IDataView mlData = mlContext.Data.LoadFromEnumerable(trainingData);

var dataPrepPipeline = mlContext
    .Transforms
    .Text
    .FeaturizeText("UrlF", "Url")
    .Append(mlContext.Transforms.Text.FeaturizeText("UserAgentF", "UserAgent"))
    .Append(mlContext.Transforms.Concatenate("Features", "UrlF", "UserAgentF"))
    .Append(mlContext.Transforms.NormalizeMinMax("Features", "Features"))
    .AppendCacheCheckpoint(mlContext);
var prepPipeline = dataPrepPipeline.Fit(mlData);

var trainer = mlContext
    .BinaryClassification
    .Trainers
    .AveragedPerceptron(labelColumnName: "IsBot", numberOfIterations: 10, featureColumnName: "Features");

var preprocessedData = prepPipeline.Transform(mlData);

ITransformer trainedModel = trainer.Fit(preprocessedData);

训练好的模型似乎成功了。

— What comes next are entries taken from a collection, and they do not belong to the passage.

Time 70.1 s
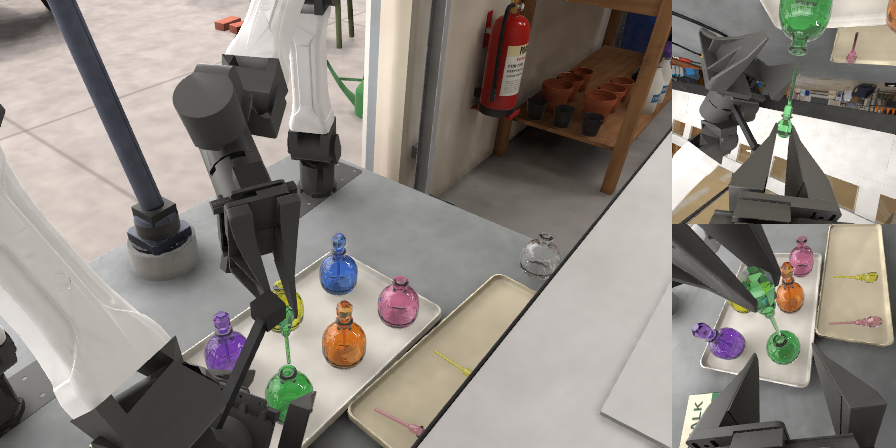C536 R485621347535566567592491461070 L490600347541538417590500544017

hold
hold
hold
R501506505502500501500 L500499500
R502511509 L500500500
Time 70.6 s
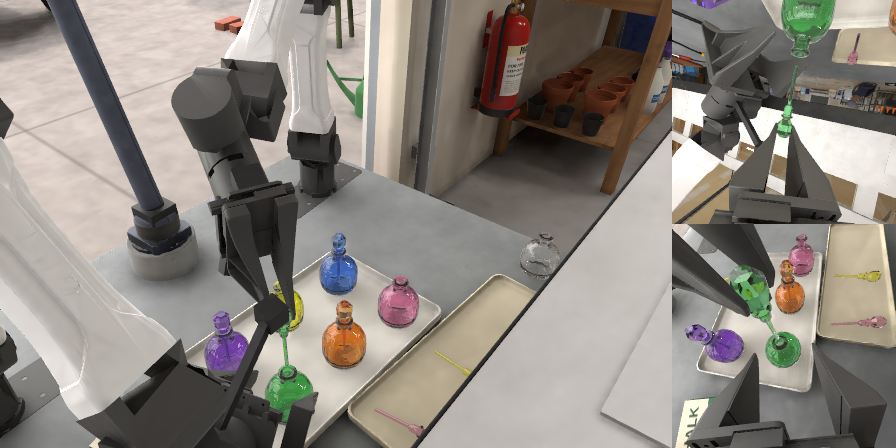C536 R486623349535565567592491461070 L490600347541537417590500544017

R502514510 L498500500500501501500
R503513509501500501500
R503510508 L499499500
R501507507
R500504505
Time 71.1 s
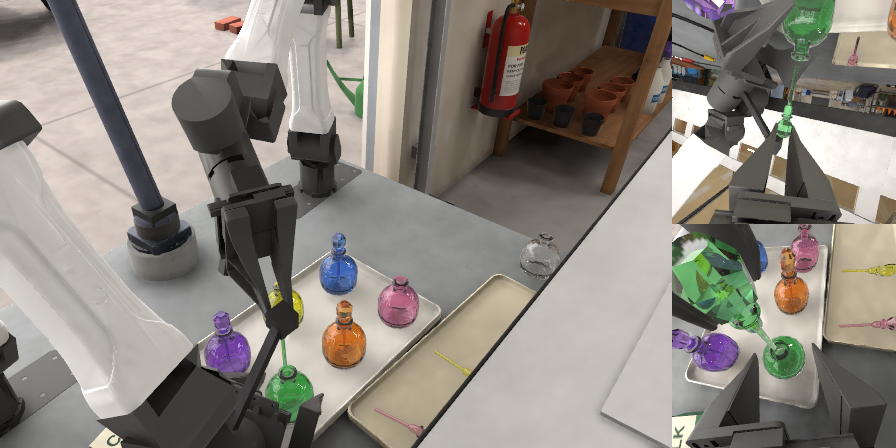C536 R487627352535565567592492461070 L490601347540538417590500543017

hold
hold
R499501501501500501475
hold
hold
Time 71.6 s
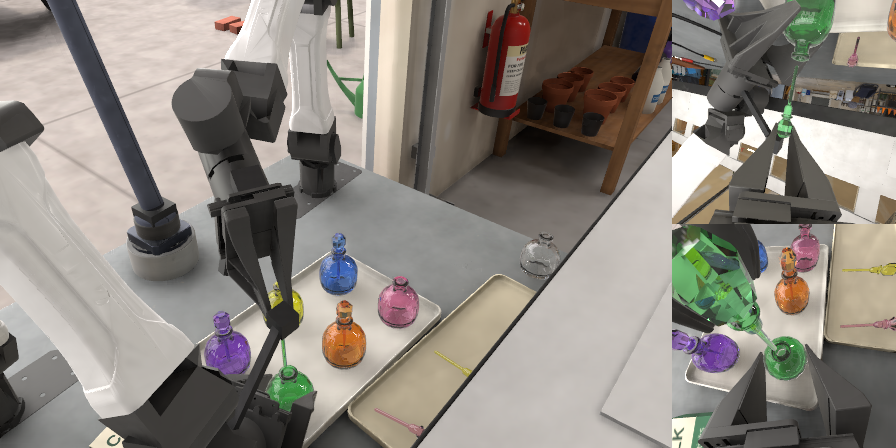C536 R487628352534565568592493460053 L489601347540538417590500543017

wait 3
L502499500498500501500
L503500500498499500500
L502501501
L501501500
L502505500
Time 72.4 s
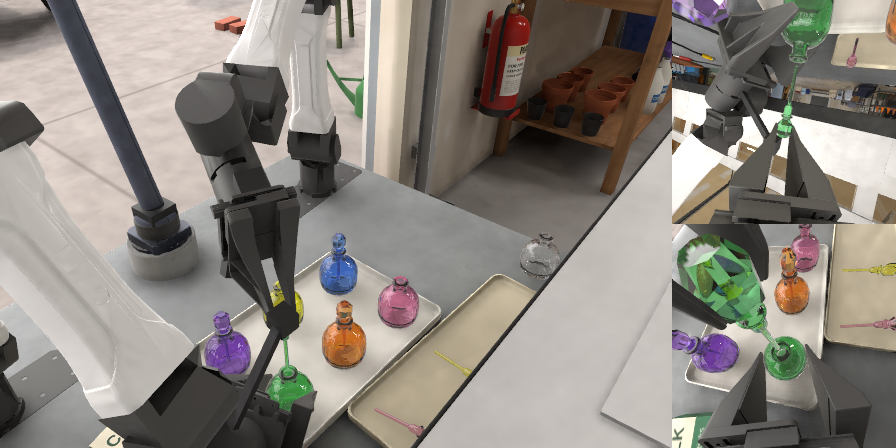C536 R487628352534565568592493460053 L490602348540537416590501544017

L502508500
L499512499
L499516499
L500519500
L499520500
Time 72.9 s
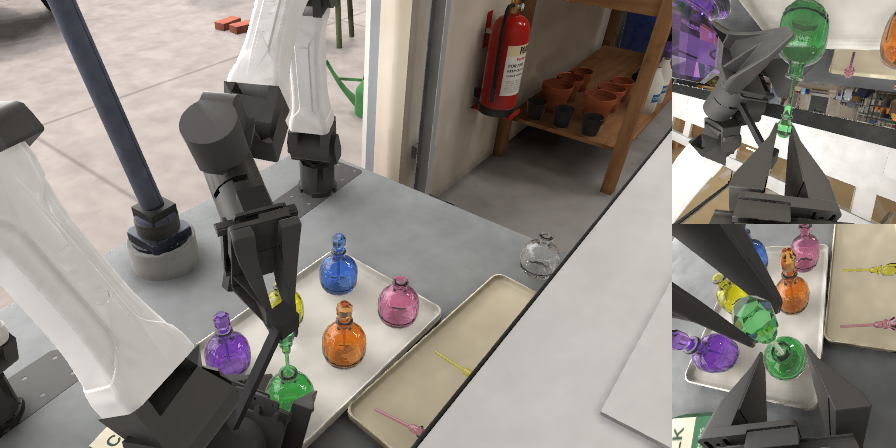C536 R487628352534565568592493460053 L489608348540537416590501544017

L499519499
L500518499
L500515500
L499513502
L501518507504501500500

但是当我尝试创建预测引擎时:

var predEngine = mlContext.Model.CreatePredictionEngine<Request, IsBotPrediction>(trainedModel);

我得到以下异常:

System.ArgumentOutOfRangeException: 'Features column 'Feature' not found (Parameter 'schema')'

你能帮我看看这是什么意思吗?

这可能是由于在将数据拟合到模型之前对数据进行了转换。

以下设置应该有效。

var dataPrepPipeline = mlContext.Transforms.Text.FeaturizeText("UrlF", "Url")
     .Append(mlContext.Transforms.Text.FeaturizeText("UserAgentF", "UserAgent"))
     .Append(mlContext.Transforms.Concatenate("Features", "UrlF", "UserAgentF"))
     .Append(mlContext.Transforms.NormalizeMinMax("Features", "Features"))
     .AppendCacheCheckpoint(mlContext);

var dataPrepModel = dataPrepPipeline.Fit(mlData);
var dataPrepDataView = dataPrepModel.Transform(mlData);

var pipeline = dataPrepPipeline.Append(
            mlContext.BinaryClassification.Trainers.AveragedPerceptron(labelColumnName: "IsBot", numberOfIterations: 10, featureColumnName: "Features"));

mlContext.Model.Save(dataPrepModel, dataPrepDataView.Schema, "./dataprep.zip");

var model = pipeline.Fit(mlData);

var modelDataView = model.Transform(mlData);

mlContext.Model.Save(model, modelDataView.Schema, "./model.zip");

var predEngine = mlContext.Model.CreatePredictionEngine<Request, IsBotPrediction>(model);